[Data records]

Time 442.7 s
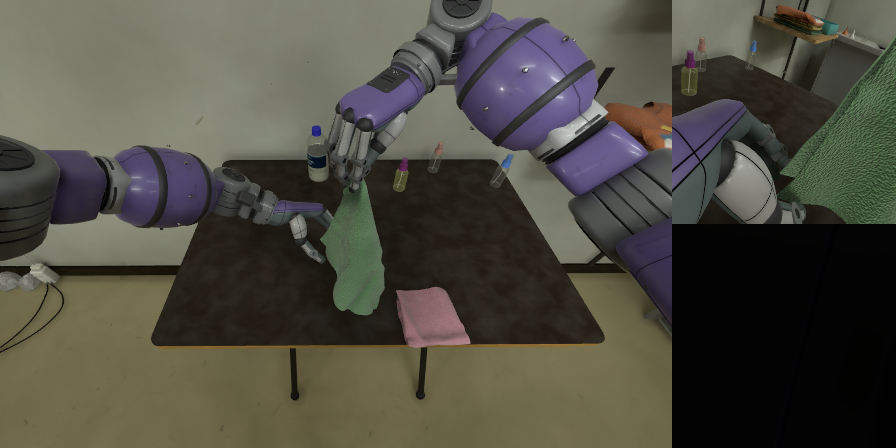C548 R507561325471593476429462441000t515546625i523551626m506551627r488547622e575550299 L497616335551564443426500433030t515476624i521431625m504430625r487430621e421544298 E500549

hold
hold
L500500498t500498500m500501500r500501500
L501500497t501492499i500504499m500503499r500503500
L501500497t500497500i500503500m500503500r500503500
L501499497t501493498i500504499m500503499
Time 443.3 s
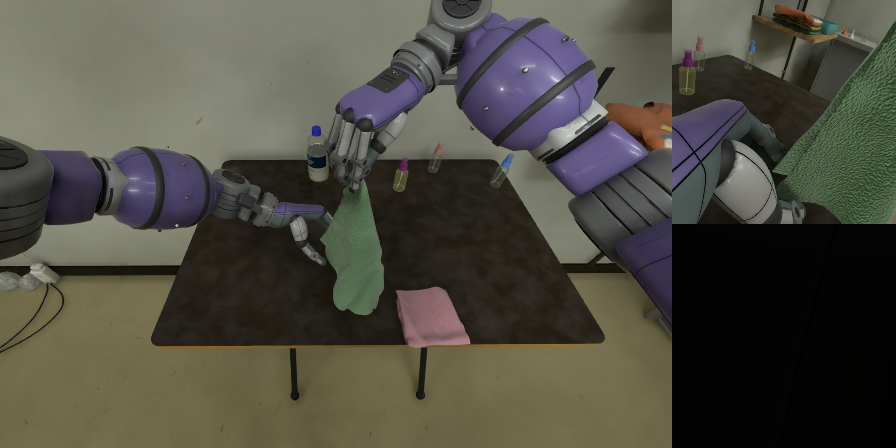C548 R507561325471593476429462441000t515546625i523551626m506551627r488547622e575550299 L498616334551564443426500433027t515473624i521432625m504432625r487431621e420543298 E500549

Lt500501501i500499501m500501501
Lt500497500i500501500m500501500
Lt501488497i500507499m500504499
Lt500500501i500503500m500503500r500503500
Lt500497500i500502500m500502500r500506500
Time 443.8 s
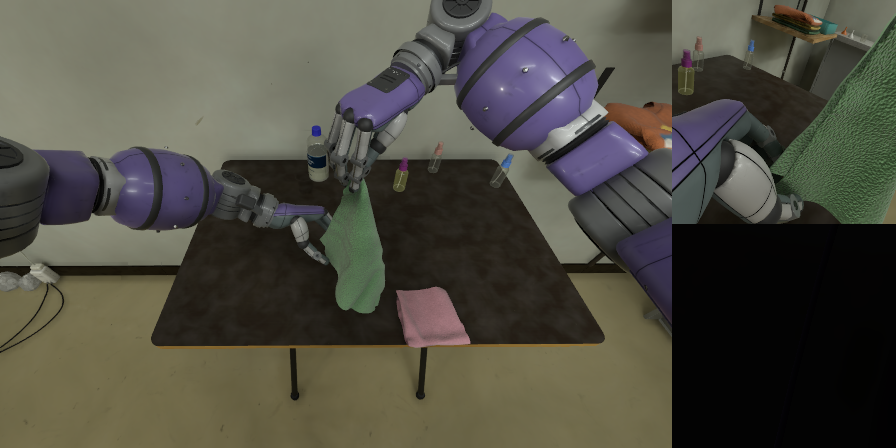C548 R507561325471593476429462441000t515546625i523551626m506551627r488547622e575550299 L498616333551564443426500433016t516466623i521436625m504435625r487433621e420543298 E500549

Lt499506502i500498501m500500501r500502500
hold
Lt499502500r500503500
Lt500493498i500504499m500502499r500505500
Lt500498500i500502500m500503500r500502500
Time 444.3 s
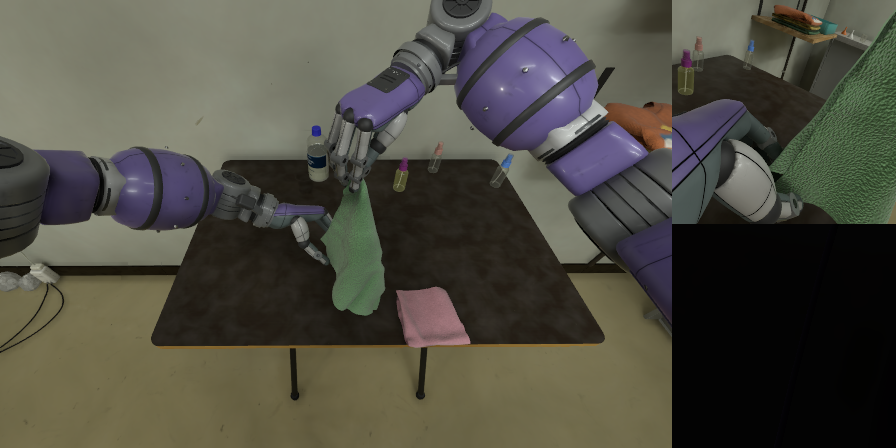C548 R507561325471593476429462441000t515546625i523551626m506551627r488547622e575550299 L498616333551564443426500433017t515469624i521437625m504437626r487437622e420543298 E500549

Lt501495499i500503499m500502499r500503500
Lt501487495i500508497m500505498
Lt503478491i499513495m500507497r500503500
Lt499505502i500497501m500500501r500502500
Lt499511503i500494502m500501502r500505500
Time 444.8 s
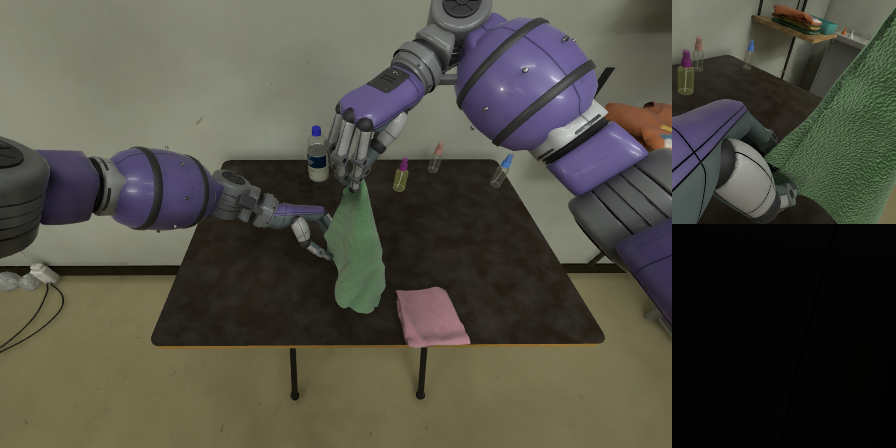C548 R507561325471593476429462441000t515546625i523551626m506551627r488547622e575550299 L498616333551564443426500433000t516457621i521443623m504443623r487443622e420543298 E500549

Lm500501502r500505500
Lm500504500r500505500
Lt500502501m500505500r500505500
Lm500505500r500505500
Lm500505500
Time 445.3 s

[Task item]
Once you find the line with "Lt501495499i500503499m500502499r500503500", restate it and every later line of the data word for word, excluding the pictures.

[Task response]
Lt501495499i500503499m500502499r500503500
Lt501487495i500508497m500505498
Lt503478491i499513495m500507497r500503500
Lt499505502i500497501m500500501r500502500
Lt499511503i500494502m500501502r500505500
Time 444.8 s
C548 R507561325471593476429462441000t515546625i523551626m506551627r488547622e575550299 L498616333551564443426500433000t516457621i521443623m504443623r487443622e420543298 E500549

Lm500501502r500505500
Lm500504500r500505500
Lt500502501m500505500r500505500
Lm500505500r500505500
Lm500505500
Time 445.3 s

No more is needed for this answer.